Here’s the official video for “OMAR K” by Rainbow Arabia. A mother and daughter turn into werewolves in a supermarket and wreak havoc. There are tomahawks. Wine is consumed. The werewolves just look like two people with slapdash John Lennon costumes. The music is a weird mix of tribal dance and yelping vocals. It’s the strangest thing I’ve seen all year, and I couldn’t look away.
Can someone interpret this for me? I liked it, but I don’t know why.

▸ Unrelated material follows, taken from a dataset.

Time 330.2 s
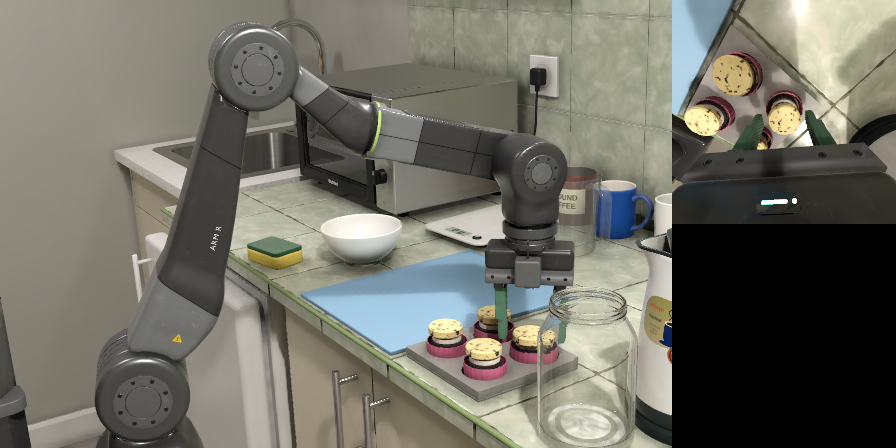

Courtesy of NME, here’s the video for the latest Yeah Yeah Yeahs single, “Heads Will Roll”. I’m a YYY fan so I would have liked this video even if it didn’t feature a bad-ass horror-style werewolf with Michael Jackson moves, and the way the (prodigious amounts of) gore is handled during the video’s second half is dazzling and inspired. Nice intestines, guy!
Heads Will Roll is the second track on the new Yeah Yeah Yeahs record, It’s Blitz.

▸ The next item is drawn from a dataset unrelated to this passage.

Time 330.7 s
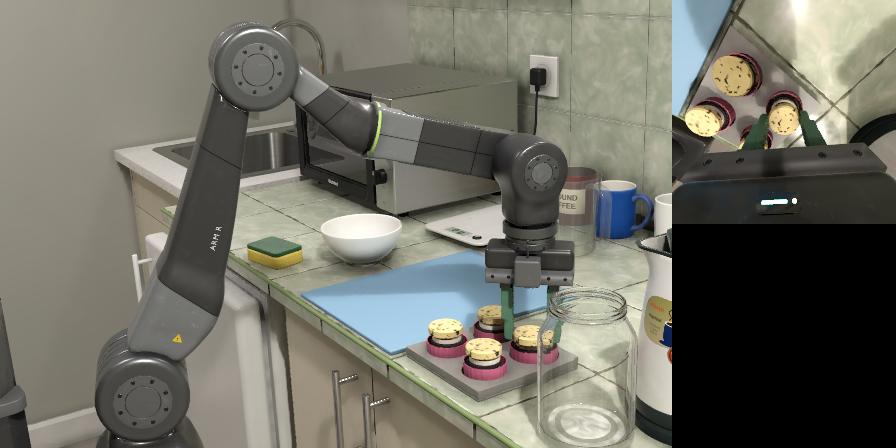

Say what you will about Michael Jackson… Thriller was an amazing video when it first came out in 1983, and it’s still pretty awesome today. Jimi Cuell feels the same way, and last October, he and his dedicated crew of dancers / zombies / 80’s fashion victims / filmmakers collaborated to create an homage that is both hilarious and impressive.

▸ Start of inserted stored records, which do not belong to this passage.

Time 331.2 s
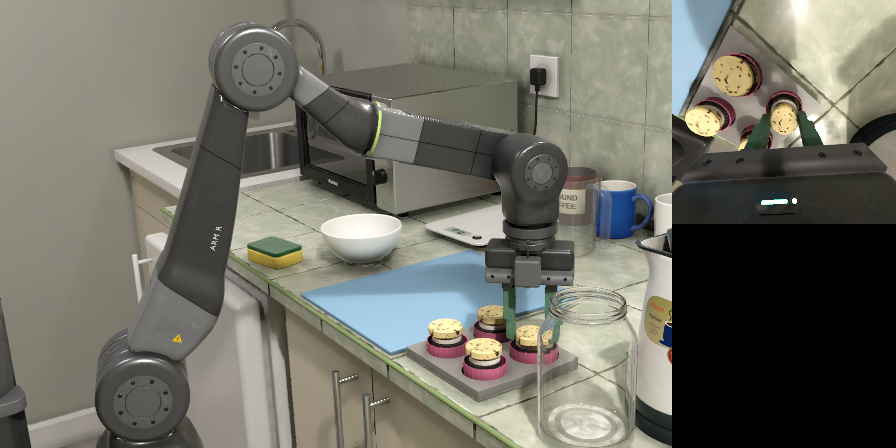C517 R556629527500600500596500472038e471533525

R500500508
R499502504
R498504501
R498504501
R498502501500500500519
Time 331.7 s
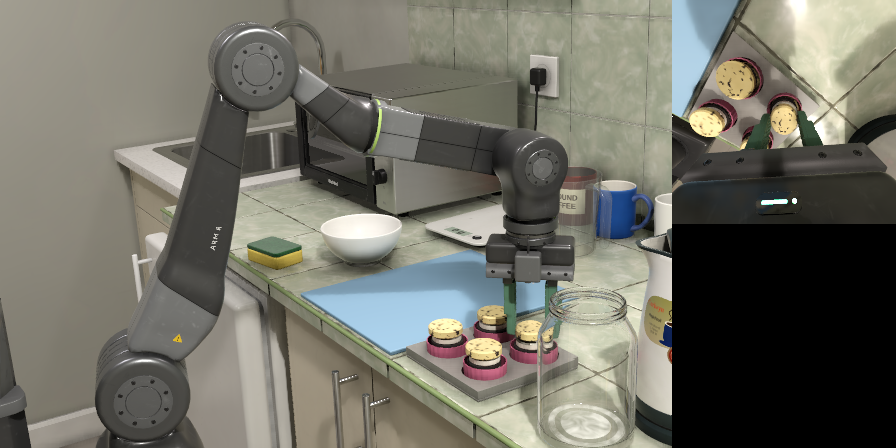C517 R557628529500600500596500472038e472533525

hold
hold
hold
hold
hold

Tony Slotslider’s Book of Terror is an eight-minute short film that Cuell & friends wrote, shot and edited, all within 48 hours. Madness, you say? Nay, friends, it’s the Bloodshots 48-Hour Horror Filmmaking Contest. Cuell’s group was required to create a film in the werewolf genere, and they had a few other guidlines as well– they had to include an occult book as a prop, and use the line “this picture looks familiar” as part of the dialog. “We came up with the idea in something like 10 minutes,” Cuell told The Vancouver Courier. “And then we went straight home and started working on the song and that took three hours or so. We wrote the lyrics accordingly and went and grabbed a werewolf mask and just went from there.” See the results for yourself!